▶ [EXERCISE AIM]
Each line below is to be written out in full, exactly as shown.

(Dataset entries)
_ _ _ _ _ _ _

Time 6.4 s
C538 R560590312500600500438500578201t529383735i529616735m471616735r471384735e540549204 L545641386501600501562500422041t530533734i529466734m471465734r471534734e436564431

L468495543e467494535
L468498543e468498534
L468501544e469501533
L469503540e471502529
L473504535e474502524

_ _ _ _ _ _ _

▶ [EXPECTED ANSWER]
Time 6.4 s
C538 R560590312500600500438500578201t529383735i529616735m471616735r471384735e540549204 L545641386501600501562500422041t530533734i529466734m471465734r471534734e436564431

L468495543e467494535
L468498543e468498534
L468501544e469501533
L469503540e471502529
L473504535e474502524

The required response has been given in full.